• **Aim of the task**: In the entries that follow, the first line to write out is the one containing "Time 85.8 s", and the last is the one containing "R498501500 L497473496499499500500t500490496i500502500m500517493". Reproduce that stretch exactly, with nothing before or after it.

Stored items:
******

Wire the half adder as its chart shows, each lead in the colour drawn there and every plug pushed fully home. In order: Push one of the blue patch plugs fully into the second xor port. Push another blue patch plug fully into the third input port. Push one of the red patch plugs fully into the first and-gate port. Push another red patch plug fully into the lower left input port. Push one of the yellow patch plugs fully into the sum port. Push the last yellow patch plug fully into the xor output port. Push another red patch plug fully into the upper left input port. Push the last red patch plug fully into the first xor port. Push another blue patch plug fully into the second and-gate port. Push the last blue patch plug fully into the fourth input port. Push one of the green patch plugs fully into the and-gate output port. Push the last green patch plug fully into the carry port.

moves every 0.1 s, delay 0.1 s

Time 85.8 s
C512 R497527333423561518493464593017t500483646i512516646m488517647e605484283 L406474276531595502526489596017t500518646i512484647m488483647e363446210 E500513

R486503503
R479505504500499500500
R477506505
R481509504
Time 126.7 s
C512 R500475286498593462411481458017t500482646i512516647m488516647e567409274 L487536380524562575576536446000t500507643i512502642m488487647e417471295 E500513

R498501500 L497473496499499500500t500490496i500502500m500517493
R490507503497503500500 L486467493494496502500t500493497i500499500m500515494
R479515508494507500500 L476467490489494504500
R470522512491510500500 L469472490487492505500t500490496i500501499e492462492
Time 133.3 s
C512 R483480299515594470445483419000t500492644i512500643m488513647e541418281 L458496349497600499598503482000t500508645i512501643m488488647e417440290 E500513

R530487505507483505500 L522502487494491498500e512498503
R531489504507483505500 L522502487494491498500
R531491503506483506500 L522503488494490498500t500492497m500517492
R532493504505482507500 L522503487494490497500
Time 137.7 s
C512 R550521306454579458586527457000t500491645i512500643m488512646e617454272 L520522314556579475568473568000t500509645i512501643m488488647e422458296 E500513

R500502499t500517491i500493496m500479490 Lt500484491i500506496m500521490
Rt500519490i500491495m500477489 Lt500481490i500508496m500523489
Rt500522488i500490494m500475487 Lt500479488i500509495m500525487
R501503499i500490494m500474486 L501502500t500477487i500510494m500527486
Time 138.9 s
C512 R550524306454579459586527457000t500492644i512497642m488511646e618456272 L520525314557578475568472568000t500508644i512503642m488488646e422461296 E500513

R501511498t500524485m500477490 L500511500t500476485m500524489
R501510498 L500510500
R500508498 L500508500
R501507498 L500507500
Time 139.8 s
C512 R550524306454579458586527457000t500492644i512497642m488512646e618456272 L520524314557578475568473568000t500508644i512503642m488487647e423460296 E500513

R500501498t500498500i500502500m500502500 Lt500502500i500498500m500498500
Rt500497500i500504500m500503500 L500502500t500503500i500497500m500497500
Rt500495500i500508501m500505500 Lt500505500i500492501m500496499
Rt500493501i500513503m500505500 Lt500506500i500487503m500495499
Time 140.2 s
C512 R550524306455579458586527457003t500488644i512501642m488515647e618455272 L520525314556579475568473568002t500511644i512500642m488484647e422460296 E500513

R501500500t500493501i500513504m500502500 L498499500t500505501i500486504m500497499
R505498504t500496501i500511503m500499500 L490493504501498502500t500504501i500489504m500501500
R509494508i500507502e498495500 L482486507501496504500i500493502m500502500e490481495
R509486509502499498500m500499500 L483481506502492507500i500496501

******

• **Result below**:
Time 85.8 s
C512 R497527333423561518493464593017t500483646i512516646m488517647e605484283 L406474276531595502526489596017t500518646i512484647m488483647e363446210 E500513

R486503503
R479505504500499500500
R477506505
R481509504
Time 126.7 s
C512 R500475286498593462411481458017t500482646i512516647m488516647e567409274 L487536380524562575576536446000t500507643i512502642m488487647e417471295 E500513

R498501500 L497473496499499500500t500490496i500502500m500517493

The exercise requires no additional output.